A case definition was created by a study physician (AJC) as well as a registered nurse experienced in asthma education (HS) and a second physician (SMRK-B)—both external to the study—using current guidelines2 and variables existing in the SAPCReN-CPCSSN records. This process involved three drafts, with the three developers meeting each time to reach consensus. The final case definition used a combination of ICD-9 codes and textual variables drawn from various sections of the EMR, including billing, encounter diagnosis, health conditions and prescribed medications. The definition included any occurrence of ‘asthma’, although excluding any occurrence of ‘asthma query’. Only persons between the ages of 1 and 17 years inclusive were eligible for inclusion. Furthermore, classification of childhood asthma required more than a single prescribed medicine, or a single prescribed medicine along with at least one other criterion (billing, encounter diagnosis or health condition). As such, although we acknowledge that children who did not present to the physician would not have been included in the sample, we attempted to include symptomatic children without an asthma diagnosis by including those who had asthma medications prescribed despite having no diagnostic label in their record. Table 2 presents the operational case definition for childhood asthma.

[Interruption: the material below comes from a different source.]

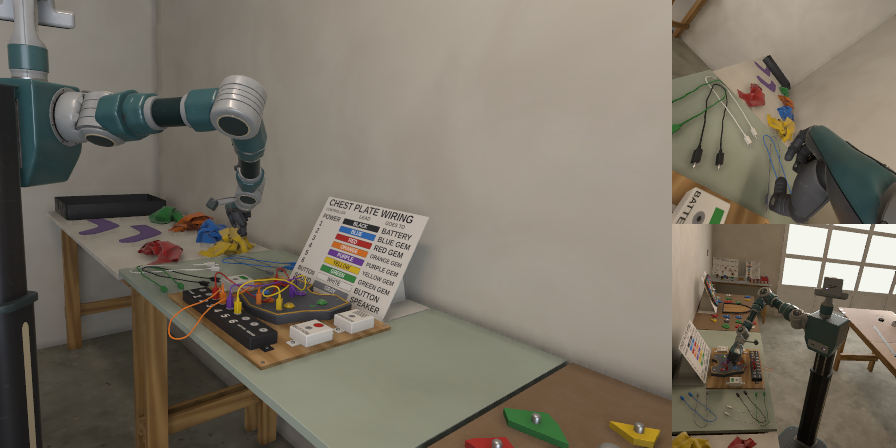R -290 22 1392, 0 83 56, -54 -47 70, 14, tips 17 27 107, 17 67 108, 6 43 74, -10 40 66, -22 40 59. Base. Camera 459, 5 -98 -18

Table 2 Operational case definition for paediatric asthma

To develop the algorithm, a researcher blinded to the physician review (CD) used the previously determined case definition and the Case Finder feature of version 4.1 of the Data Presentation Tool (DPT), a remote access interface to a SAPCReN-CPCSSN database. The DPT was implemented with FileMaker Pro software, version 14 (FileMaker, Santa Clara, CA, USA) and loaded with the SAPCReN-CPCSSN 2015-Q2 data for the same 1000 patients reviewed by the expert physicians. The case-defined algorithm was then refined several times using an iterative process, until no new search or exclusion criteria were found necessary. For instance, the exclusion of ‘asthma query’ required several revisions in order to capture all variability as recorded in the records.

Comparing algorithm results with record review

The case definition was validated by comparing the algorithm results against the gold standard physician record review. Results from the physician record review (case or noncase) were tabulated and inserted alongside those of the algorithm in a 2×2 table for each age category. Although the case definition includes only children aged 1–17 years, the algorithm was also run for ages between 3–17 and 6–17 years as these age groups are clinically important and may have different management characteristics. The corresponding sensitivity, specificity and positive and negative predictive values (PPVs and NPVs) were then calculated.

Funding

This study was supported by an unrestricted grant from Astra Zeneca Canada. The study funder was not involved in study design; in the collection, analysis, and interpretation of data; in the writing of the report; or in the decision to submit the paper for publication.